Sur la côte pacifique de l'Équateur, les pêcheurs sont de plus en plus impliqués dans le trafic international de cocaïne. Des organisations criminelles tentent de recruter des pêcheurs pour transporter la drogue, tandis que, parallèlement, des opérations militaires de plus en plus brutales sont menées en mer contre les embarcations suspectes.
Une enquête menée par Reuters révèle comment les communautés de pêcheurs, notamment dans la province de Manabí, subissent des pressions.
Jusqu'à 40 000 dollars pour une cargaison de drogue
Des organisations criminelles comme Los Choneros et Los Lobos utilisent les connaissances et les bateaux des pêcheurs locaux pour transporter la cocaïne par voie maritime.
Certains pêcheurs pourraient gagner jusqu'à 40 000 dollars par voyage de contrebande. Mais refuser n'est pas toujours facile. Les habitants font état de menaces, d'extorsion et de violences de la part de groupes criminels. Des témoignages locaux confirment également que les pêcheurs des zones côtières subissent des pressions pour travailler pour des organisations de trafiquants de drogue.
Le danger rôde aussi en mer
Dans le même temps, la lutte contre le trafic de drogue dans le Pacifique oriental s'est militarisée. Les rescapés de deux bateaux de pêche équatoriens ont déclaré que leurs embarcations avaient été touchées par des drones armés en mars 2026.
Human Rights Watch a documenté les attaques contre les La Negra Francisca Duarte II en Don MacaLes survivants ont déclaré par la suite avoir été retenus en otages par des individus armés portant des drapeaux américains sur leurs uniformes. Au moins quatre personnes à bord ont été grièvement blessées.
Selon Reuters, des experts en sécurité estiment que ces incidents s'inscrivent dans le cadre des opérations antidrogue menées par les États-Unis dans la région.

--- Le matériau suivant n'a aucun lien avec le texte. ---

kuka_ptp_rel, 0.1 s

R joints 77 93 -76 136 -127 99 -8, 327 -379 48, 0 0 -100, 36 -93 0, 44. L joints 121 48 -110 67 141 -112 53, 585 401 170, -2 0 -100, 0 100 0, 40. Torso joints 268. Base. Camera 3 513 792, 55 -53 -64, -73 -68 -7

Toutefois, les États-Unis n'ont pas revendiqué publiquement ces attaques.
Les pêcheurs changent de vie
Cette situation a des conséquences majeures pour les communautés côtières. Certains pêcheurs prennent la mer moins souvent, choisissent des itinéraires alternatifs ou partent à des heures différentes pour éviter à la fois les organisations criminelles et les opérations militaires.
Conclusion
Le trafic de cocaïne en Équateur ne touche pas seulement les cartels et les forces de l'ordre. Les pêcheurs ordinaires se retrouvent de plus en plus pris en étau. Pour eux, une simple sortie de pêche peut désormais signifier craindre à la fois les cartels de la drogue à terre et les opérations armées en mer.